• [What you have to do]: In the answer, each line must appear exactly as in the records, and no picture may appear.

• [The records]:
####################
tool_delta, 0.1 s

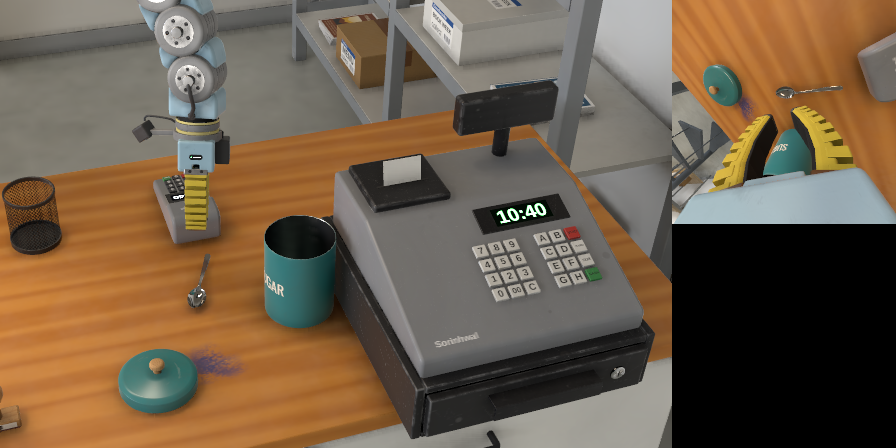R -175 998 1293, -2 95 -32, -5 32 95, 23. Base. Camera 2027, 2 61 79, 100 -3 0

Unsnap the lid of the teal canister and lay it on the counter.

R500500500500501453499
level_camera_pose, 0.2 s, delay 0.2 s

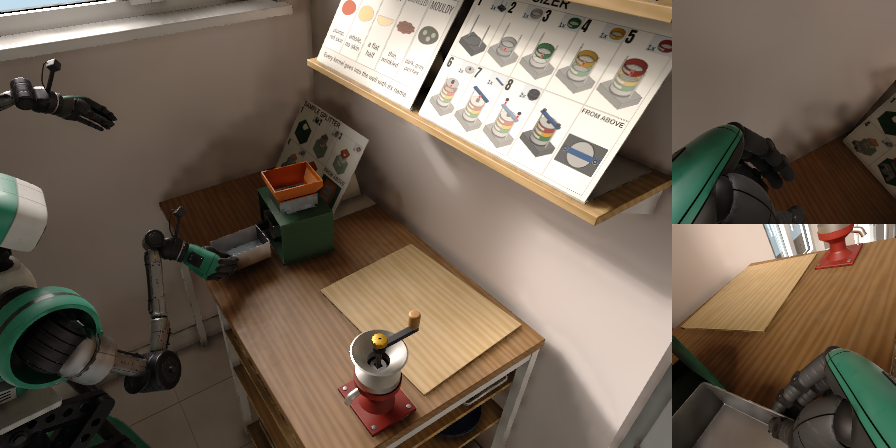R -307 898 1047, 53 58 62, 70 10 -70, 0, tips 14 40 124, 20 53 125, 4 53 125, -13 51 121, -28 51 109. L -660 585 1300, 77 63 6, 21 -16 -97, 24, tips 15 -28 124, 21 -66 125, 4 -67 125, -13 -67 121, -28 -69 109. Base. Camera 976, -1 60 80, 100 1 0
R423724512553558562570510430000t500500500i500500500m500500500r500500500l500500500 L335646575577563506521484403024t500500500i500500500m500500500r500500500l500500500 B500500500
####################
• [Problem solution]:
tool_delta, 0.1 s

R -175 998 1293, -2 95 -32, -5 32 95, 23. Base. Camera 2027, 2 61 79, 100 -3 0

Unsnap the lid of the teal canister and lay it on the counter.

R500500500500501453499
level_camera_pose, 0.2 s, delay 0.2 s

R -307 898 1047, 53 58 62, 70 10 -70, 0, tips 14 40 124, 20 53 125, 4 53 125, -13 51 121, -28 51 109. L -660 585 1300, 77 63 6, 21 -16 -97, 24, tips 15 -28 124, 21 -66 125, 4 -67 125, -13 -67 121, -28 -69 109. Base. Camera 976, -1 60 80, 100 1 0
R423724512553558562570510430000t500500500i500500500m500500500r500500500l500500500 L335646575577563506521484403024t500500500i500500500m500500500r500500500l500500500 B500500500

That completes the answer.